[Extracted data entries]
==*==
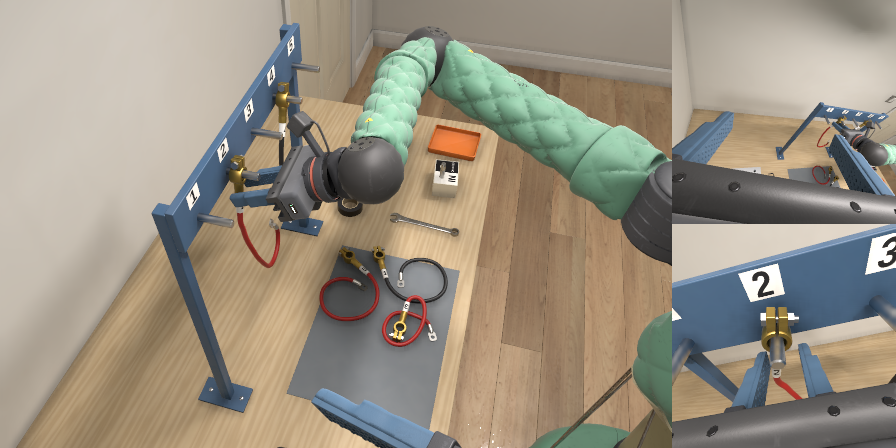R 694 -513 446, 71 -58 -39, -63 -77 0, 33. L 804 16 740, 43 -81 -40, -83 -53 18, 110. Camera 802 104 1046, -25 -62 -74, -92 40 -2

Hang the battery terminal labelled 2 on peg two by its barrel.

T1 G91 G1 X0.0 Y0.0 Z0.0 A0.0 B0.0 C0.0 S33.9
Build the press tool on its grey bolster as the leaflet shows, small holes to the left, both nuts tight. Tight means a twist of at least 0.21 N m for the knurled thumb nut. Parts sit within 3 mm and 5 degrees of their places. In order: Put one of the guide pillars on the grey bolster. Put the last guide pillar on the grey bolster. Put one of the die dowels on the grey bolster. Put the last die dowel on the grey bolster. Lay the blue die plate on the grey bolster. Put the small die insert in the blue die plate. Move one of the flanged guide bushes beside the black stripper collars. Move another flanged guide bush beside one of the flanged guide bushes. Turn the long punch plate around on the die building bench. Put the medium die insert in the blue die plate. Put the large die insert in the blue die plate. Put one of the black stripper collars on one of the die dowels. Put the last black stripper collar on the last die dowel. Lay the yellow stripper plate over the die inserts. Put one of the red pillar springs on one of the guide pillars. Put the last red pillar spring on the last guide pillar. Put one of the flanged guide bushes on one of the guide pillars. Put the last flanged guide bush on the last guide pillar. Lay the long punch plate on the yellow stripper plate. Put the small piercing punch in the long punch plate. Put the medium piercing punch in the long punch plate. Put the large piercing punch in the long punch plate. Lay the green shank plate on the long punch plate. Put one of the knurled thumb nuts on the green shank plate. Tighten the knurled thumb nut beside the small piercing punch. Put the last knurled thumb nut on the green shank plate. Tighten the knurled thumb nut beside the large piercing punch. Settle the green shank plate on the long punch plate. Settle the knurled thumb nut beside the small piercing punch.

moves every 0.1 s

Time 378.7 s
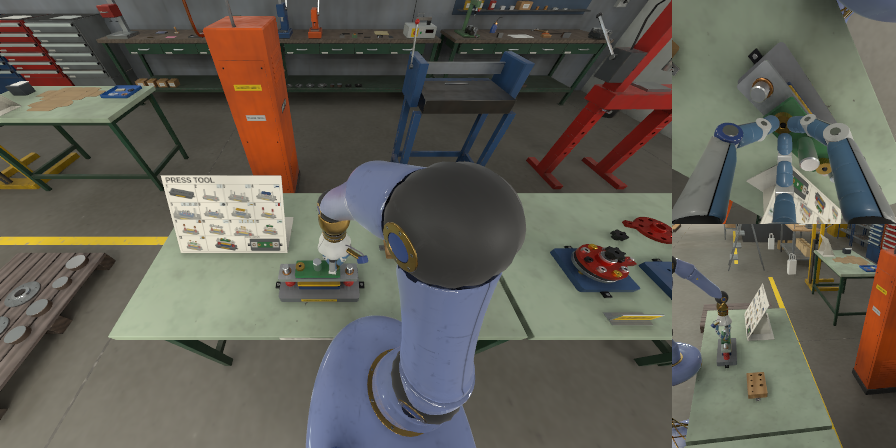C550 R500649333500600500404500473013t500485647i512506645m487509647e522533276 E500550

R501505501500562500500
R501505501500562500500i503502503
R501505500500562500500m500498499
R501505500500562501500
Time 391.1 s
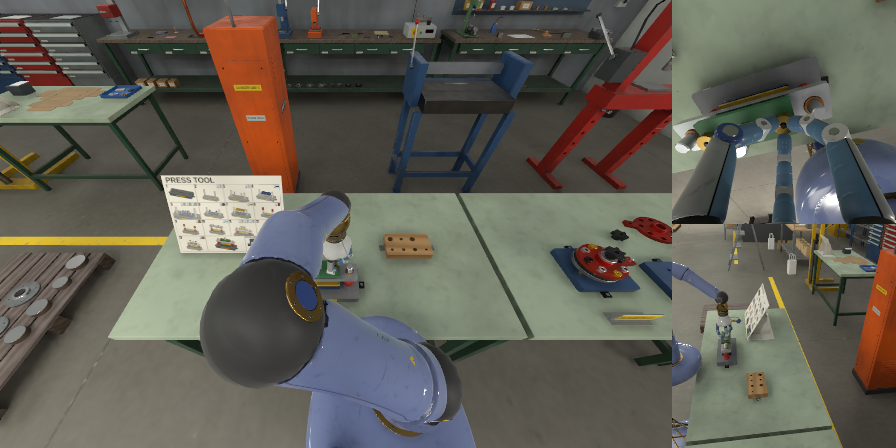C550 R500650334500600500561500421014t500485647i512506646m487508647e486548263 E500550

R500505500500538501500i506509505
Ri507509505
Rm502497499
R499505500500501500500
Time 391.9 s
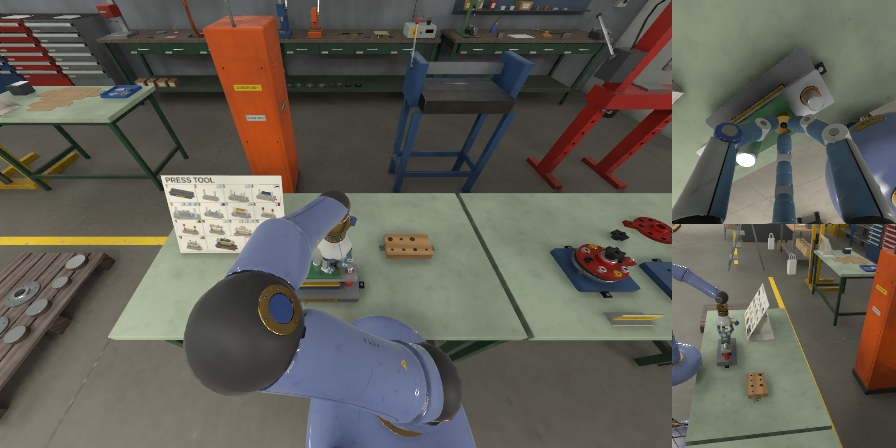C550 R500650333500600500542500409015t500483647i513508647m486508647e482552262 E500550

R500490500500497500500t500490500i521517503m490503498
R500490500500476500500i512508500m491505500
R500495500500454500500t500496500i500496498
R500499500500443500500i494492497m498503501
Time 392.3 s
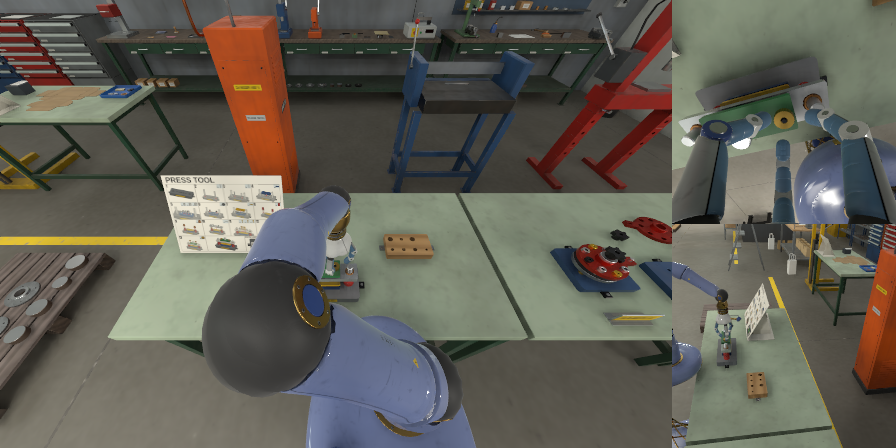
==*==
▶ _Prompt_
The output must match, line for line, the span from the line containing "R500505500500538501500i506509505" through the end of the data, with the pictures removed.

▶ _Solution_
R500505500500538501500i506509505
Ri507509505
Rm502497499
R499505500500501500500
Time 391.9 s
C550 R500650333500600500542500409015t500483647i513508647m486508647e482552262 E500550

R500490500500497500500t500490500i521517503m490503498
R500490500500476500500i512508500m491505500
R500495500500454500500t500496500i500496498
R500499500500443500500i494492497m498503501
Time 392.3 s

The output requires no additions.